Books: The Great Gatsby (1925)

When F. Scott Fitzgerald died at the tender age of 40, his reputation as a writer was anything but assured. But in the decades since, it enjoyed an afterglow that have shone brighter and brighter by the light of two of his last novels: The Great Gatsby (1925) and Tender is the Night (1934).

F. Scott Fitzgerald (1896 – 1940)

In The Great Gatsby, Fitzgerald assesses the social whirl of America in the 1920’s. This was gilded age in which pedigree, position and relations, rather than merely riches supply significance, a significance that by definition, is ephemeral, no matter how sweet.

We don’t meet Gatsby, the titular character until a third of the way into the novel. Instead, Fitzgerald lets Nick Carraway, a young Midwesterner fresh out of Yale, lead us into the universe of glittering parties and fierce social rivalries. Nick has rented a house on Long Island and befriends Tom Buchanan, a fellow Yalie, and his wife Daisy.

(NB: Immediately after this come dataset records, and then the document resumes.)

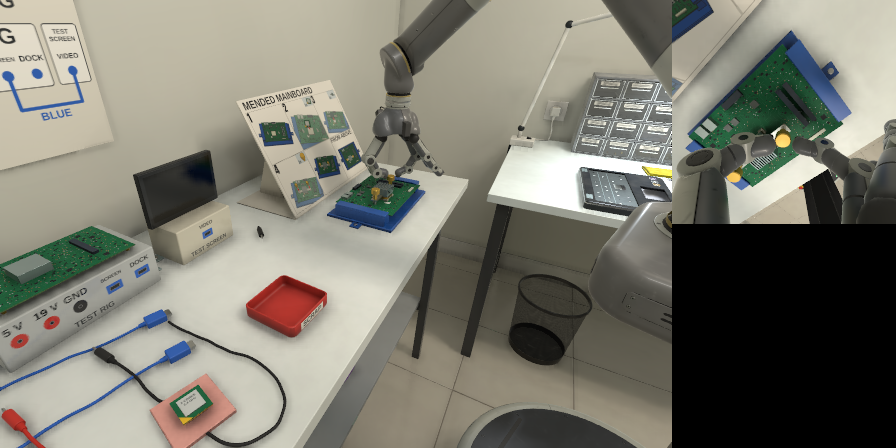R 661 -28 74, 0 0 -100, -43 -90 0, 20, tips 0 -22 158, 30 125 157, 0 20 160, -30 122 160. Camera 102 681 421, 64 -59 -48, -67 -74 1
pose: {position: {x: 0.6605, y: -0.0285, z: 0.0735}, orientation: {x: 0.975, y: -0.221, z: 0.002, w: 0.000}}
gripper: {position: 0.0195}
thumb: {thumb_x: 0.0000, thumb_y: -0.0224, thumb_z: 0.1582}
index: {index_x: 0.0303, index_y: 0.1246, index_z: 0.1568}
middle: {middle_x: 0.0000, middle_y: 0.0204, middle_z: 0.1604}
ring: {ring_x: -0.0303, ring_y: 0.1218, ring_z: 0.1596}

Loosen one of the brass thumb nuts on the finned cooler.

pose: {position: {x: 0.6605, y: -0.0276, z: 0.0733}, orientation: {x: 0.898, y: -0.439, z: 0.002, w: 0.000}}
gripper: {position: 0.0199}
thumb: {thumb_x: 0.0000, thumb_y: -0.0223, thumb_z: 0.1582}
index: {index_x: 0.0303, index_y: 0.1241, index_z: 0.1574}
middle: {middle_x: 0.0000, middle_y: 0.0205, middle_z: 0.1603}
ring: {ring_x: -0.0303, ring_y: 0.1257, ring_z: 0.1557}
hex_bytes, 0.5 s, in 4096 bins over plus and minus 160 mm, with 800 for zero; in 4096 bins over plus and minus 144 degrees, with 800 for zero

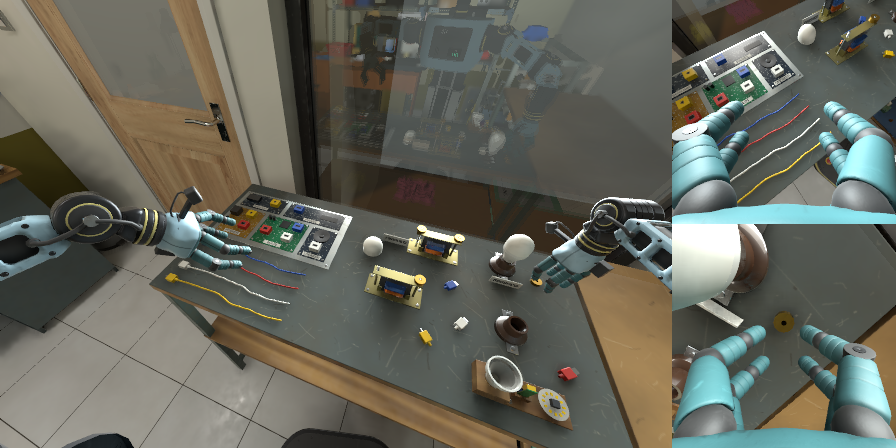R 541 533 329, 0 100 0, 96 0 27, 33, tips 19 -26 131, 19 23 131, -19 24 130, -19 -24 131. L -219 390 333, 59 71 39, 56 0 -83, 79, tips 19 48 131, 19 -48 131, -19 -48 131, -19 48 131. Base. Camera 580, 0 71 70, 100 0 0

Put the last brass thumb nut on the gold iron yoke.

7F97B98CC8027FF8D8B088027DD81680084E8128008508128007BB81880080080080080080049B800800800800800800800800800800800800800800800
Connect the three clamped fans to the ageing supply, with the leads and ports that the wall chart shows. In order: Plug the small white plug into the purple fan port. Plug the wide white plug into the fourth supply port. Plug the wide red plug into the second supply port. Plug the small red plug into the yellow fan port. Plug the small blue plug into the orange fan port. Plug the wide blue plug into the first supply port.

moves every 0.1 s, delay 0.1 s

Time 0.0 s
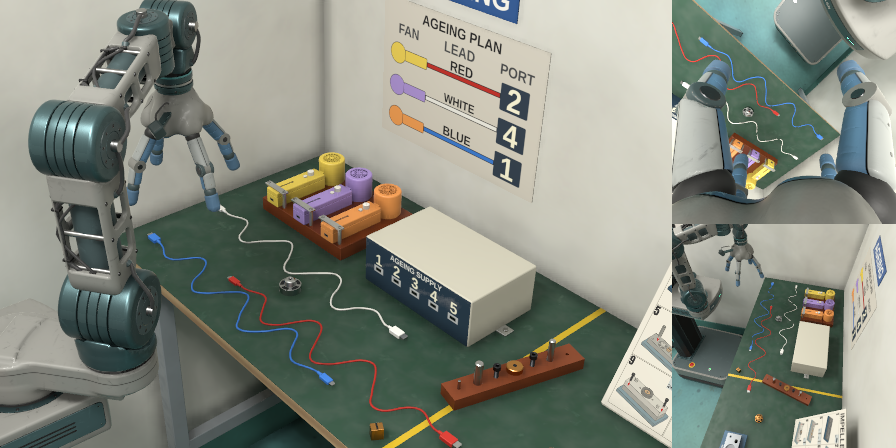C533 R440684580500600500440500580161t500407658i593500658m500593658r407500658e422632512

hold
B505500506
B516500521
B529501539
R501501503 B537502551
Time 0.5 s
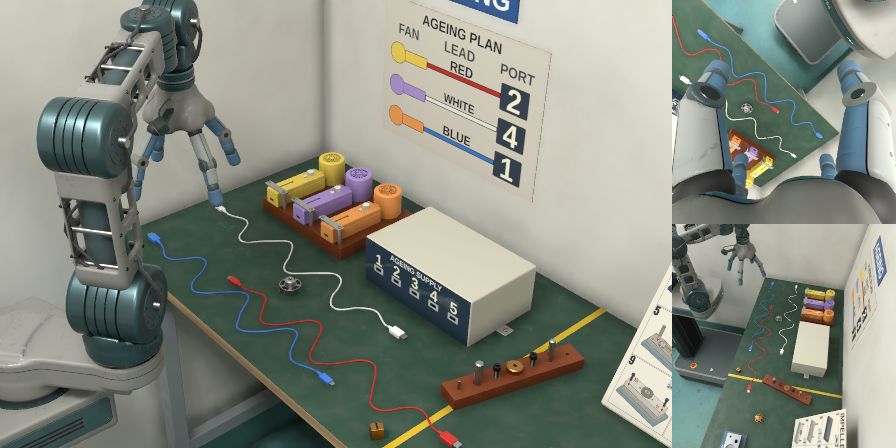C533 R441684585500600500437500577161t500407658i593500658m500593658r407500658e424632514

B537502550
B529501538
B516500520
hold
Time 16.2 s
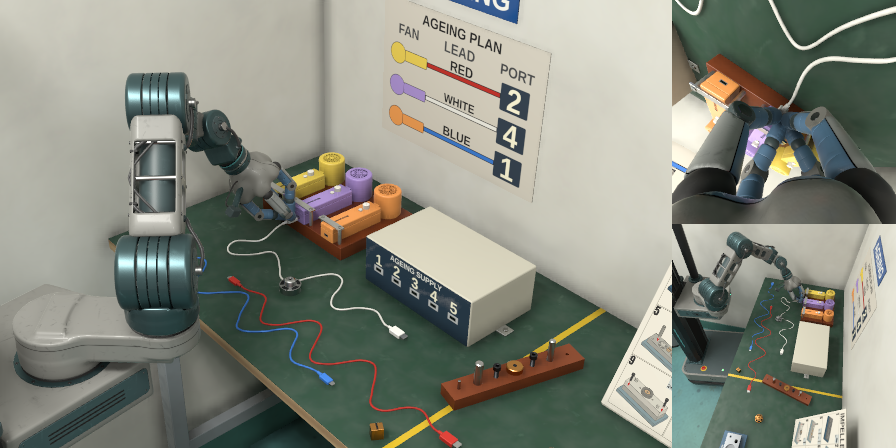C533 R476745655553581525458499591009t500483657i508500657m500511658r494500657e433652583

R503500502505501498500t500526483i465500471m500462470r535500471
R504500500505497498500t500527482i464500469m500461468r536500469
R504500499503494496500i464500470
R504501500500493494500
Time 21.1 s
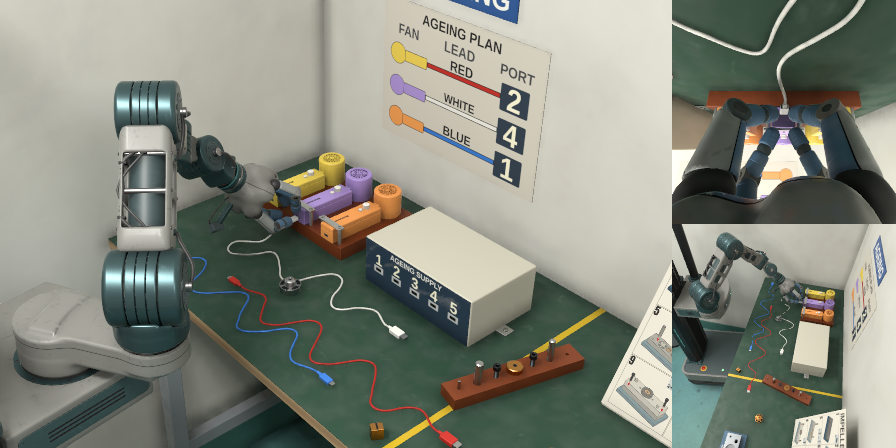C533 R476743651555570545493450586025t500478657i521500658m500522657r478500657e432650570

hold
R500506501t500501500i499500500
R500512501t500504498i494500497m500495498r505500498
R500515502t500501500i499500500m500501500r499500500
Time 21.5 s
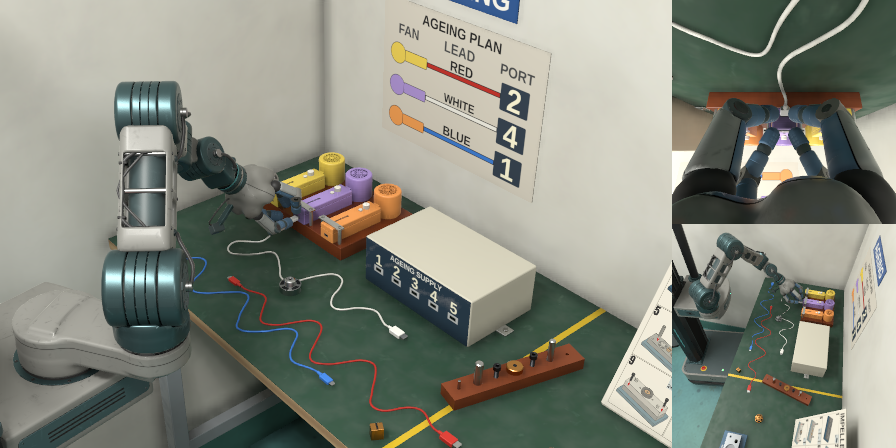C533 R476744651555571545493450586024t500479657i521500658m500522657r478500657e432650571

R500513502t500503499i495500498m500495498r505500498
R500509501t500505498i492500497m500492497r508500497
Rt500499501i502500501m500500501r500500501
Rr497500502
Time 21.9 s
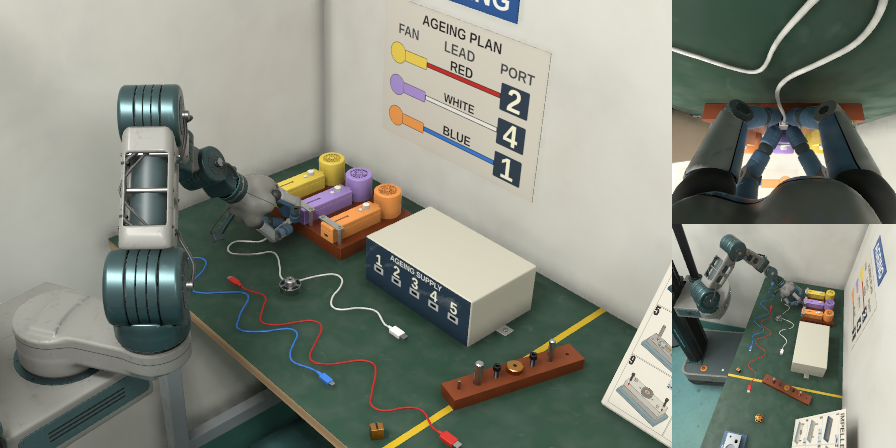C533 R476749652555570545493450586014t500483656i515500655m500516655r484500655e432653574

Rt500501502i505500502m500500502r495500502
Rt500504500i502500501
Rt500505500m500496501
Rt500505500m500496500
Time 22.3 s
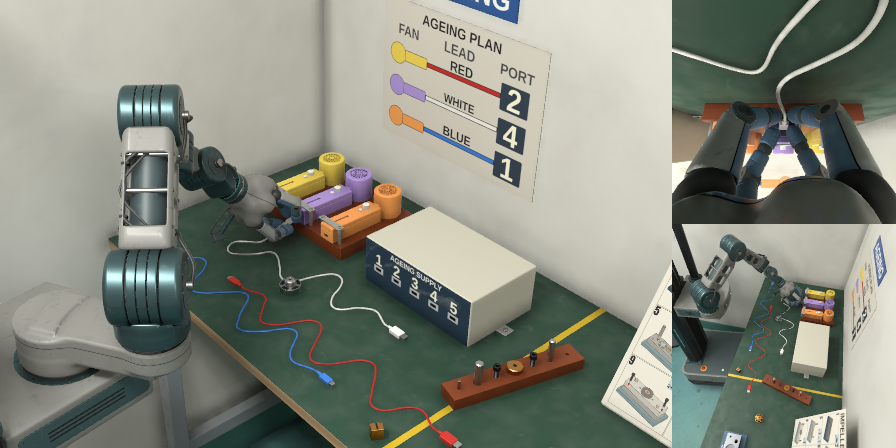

He falls for Daisy’s friend Jordan Baker, a professional golfer, who cheated to win her first tournament. All of them have heard about Nick’s mysterious neighbour, Gatsby. Although scores of New Yorkers show up to his lavish parties, almost no one knows who he is or where he’s from. He’s rumoured to be a bootlegger, or perhaps a sinister criminal, but the liquor flows at his expense and the fun never ends. All they know about Gatsby is his bright yellow car and shirts so beautiful they make women burst into tears.

Then, as now, it is old wealth and privileged prejudice that keeps outsiders like Gatsby outside, no matter how impressive his riches. In an attempt to fit in, he pretends that he studied at Oxford, but alas, for all his savvy, he misses the relevant social signals. And despite his life of excess and vivid notoriety, it is the pursuit of love that was his undoing. Gatsby’s ultimately futile attempt to recapture his youthful passion for Daisy is fodder for Fitzgerald to paint him as a more sympathetic character than his entitled counterparts, whose cruelty reaches monstrous levels by the novel’s end.

The Great Gatsby is a novel of shimmering social surfaces and broken dreams. In depicting how the intensity of life ultimately ends in a vapor, Fitzgerald’s makes a poignant statement of how the American Dream never quite fulfil its promise, then and now. Why read Gatsby? The political commentator George F. Will gave a good answer: “for the perils of a life lived in a series of gestures.”